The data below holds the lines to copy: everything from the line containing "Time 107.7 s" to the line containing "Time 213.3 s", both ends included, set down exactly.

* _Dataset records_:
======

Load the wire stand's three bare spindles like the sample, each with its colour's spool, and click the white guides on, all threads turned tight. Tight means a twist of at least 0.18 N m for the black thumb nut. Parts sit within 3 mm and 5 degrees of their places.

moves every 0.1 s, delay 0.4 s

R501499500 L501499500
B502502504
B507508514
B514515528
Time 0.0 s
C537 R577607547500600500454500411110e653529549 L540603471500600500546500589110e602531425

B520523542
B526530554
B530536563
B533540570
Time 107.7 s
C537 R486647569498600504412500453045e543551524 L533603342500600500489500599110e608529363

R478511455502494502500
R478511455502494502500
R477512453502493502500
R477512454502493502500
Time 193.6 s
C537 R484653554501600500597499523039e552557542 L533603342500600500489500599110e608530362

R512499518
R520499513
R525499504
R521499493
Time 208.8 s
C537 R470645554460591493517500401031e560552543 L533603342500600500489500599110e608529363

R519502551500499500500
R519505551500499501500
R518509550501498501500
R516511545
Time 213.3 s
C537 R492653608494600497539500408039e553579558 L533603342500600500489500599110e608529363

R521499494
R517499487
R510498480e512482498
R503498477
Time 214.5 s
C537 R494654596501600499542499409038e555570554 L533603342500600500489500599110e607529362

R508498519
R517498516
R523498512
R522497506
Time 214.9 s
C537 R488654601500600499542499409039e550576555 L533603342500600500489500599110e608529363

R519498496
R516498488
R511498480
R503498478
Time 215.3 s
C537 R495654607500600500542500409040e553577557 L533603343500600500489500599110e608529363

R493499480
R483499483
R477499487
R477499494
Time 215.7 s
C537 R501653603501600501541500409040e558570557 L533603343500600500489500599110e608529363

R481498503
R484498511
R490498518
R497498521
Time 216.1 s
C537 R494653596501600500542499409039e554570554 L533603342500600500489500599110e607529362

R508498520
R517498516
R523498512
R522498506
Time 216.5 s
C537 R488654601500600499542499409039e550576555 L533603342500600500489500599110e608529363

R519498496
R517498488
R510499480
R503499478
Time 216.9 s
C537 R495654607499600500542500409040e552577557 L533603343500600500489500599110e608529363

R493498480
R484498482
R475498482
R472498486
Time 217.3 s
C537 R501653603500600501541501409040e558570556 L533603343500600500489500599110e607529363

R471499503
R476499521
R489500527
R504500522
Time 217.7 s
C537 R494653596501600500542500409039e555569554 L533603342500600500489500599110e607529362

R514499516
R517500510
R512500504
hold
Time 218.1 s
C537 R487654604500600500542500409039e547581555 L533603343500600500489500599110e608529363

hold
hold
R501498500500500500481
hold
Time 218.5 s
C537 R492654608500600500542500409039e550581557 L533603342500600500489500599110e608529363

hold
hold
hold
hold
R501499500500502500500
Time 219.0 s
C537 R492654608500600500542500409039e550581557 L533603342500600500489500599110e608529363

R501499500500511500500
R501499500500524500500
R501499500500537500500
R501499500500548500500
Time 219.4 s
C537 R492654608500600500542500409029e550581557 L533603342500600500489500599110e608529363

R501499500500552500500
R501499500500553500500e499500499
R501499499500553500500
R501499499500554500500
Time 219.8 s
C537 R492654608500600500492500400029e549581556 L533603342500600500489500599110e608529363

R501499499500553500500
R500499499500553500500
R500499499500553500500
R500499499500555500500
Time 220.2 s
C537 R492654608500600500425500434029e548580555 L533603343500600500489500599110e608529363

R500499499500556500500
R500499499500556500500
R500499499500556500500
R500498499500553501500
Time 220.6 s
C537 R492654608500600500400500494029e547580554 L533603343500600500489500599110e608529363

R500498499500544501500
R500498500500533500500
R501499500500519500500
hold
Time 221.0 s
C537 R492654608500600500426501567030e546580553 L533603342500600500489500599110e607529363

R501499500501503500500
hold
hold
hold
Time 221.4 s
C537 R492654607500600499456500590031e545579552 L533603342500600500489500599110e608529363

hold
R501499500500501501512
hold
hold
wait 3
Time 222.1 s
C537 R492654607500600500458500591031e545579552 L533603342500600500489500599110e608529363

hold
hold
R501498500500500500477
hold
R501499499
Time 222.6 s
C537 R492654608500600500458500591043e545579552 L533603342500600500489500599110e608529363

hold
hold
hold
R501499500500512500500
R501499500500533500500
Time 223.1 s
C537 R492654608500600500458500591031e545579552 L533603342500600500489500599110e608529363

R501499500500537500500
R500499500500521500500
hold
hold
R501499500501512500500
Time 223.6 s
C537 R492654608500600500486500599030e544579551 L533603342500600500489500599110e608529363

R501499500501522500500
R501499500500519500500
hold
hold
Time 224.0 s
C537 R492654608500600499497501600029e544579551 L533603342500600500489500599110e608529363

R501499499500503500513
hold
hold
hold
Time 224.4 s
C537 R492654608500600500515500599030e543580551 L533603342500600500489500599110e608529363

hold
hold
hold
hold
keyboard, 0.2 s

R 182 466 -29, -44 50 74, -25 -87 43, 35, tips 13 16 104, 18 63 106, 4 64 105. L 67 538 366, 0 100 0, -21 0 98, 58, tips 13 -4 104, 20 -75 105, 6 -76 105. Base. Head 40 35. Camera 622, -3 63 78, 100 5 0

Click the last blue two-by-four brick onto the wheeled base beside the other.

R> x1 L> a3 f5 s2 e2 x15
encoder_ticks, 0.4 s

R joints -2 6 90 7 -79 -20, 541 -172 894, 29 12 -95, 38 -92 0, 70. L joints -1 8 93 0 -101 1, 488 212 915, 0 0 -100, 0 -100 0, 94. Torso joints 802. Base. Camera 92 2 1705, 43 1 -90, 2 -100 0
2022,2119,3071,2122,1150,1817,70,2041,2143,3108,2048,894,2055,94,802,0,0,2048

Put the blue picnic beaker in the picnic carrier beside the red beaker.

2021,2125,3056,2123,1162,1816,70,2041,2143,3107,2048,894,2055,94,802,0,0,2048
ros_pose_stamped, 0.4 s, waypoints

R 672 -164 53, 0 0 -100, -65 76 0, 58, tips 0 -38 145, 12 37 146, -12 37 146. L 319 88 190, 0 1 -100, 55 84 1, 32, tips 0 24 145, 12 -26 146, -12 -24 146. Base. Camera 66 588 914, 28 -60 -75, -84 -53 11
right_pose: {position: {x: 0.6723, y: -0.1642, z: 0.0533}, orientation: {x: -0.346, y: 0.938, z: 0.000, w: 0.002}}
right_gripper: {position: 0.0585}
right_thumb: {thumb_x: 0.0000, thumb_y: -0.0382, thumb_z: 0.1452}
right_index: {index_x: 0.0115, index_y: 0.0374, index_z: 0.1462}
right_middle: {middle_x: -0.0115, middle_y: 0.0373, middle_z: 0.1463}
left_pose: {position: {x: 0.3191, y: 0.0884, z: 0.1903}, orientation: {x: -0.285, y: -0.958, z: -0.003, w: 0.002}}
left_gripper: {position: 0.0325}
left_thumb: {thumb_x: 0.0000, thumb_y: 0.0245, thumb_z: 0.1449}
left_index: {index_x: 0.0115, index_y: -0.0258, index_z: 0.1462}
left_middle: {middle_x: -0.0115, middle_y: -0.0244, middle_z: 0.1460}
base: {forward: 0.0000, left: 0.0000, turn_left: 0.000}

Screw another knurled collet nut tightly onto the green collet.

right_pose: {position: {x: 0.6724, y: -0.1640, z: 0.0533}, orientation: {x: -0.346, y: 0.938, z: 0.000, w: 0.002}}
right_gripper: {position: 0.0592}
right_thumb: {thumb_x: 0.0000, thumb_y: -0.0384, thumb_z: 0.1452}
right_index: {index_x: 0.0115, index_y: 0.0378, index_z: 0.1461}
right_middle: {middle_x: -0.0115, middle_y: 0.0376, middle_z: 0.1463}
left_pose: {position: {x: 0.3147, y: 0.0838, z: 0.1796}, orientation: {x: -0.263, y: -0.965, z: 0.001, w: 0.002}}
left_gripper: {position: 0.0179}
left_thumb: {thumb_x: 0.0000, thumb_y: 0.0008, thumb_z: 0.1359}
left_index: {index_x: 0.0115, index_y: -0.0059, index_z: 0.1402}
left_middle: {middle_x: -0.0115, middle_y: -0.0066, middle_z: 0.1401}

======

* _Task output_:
Time 107.7 s
C537 R486647569498600504412500453045e543551524 L533603342500600500489500599110e608529363

R478511455502494502500
R478511455502494502500
R477512453502493502500
R477512454502493502500
Time 193.6 s
C537 R484653554501600500597499523039e552557542 L533603342500600500489500599110e608530362

R512499518
R520499513
R525499504
R521499493
Time 208.8 s
C537 R470645554460591493517500401031e560552543 L533603342500600500489500599110e608529363

R519502551500499500500
R519505551500499501500
R518509550501498501500
R516511545
Time 213.3 s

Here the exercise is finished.